Tijdens de zitting op 6 juli 2011 heeft appellant bevestigd dat hij niet langer betwist dat het Uwv de einddatum van de loongerelateerde uitkering correct heeft vastgesteld. De Raad heeft overwogen dat de vervolguitkering, zoals bepaald in artikel 51, eerste lid, van de Werkloosheidswet, inderdaad 70% van het minimumloon bedraagt. De Raad concludeert dat het Uwv de hoogte van de vervolguitkering correct heeft vastgesteld en dat de argumenten van appellant niet voldoende zijn om de juistheid van het bestreden besluit aan te tasten.

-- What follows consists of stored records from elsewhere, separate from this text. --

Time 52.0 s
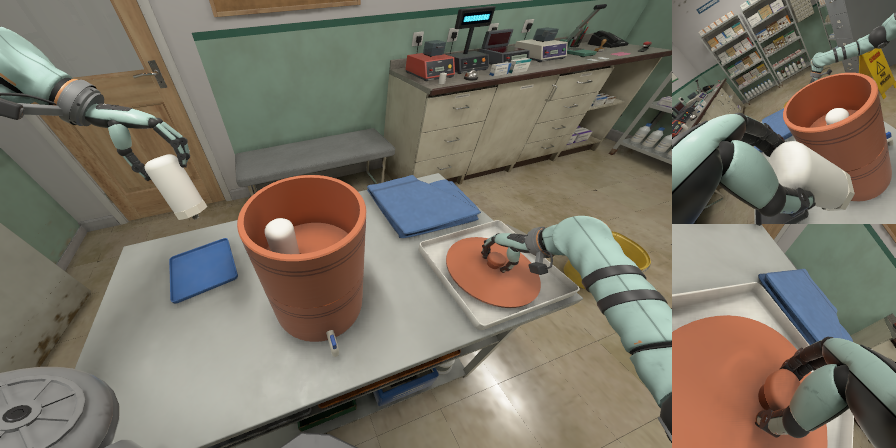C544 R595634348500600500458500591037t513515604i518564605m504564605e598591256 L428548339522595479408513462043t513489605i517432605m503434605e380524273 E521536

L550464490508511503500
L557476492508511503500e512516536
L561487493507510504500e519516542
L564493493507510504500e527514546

De Centrale Raad van Beroep bevestigt daarom de aangevallen uitspraak van de rechtbank en ziet geen aanleiding voor een proceskostenveroordeling. De uitspraak is gedaan door G.A.J. van den Hurk, in tegenwoordigheid van M.A. van Amerongen als griffier, en is openbaar uitgesproken op 27 juli 2011.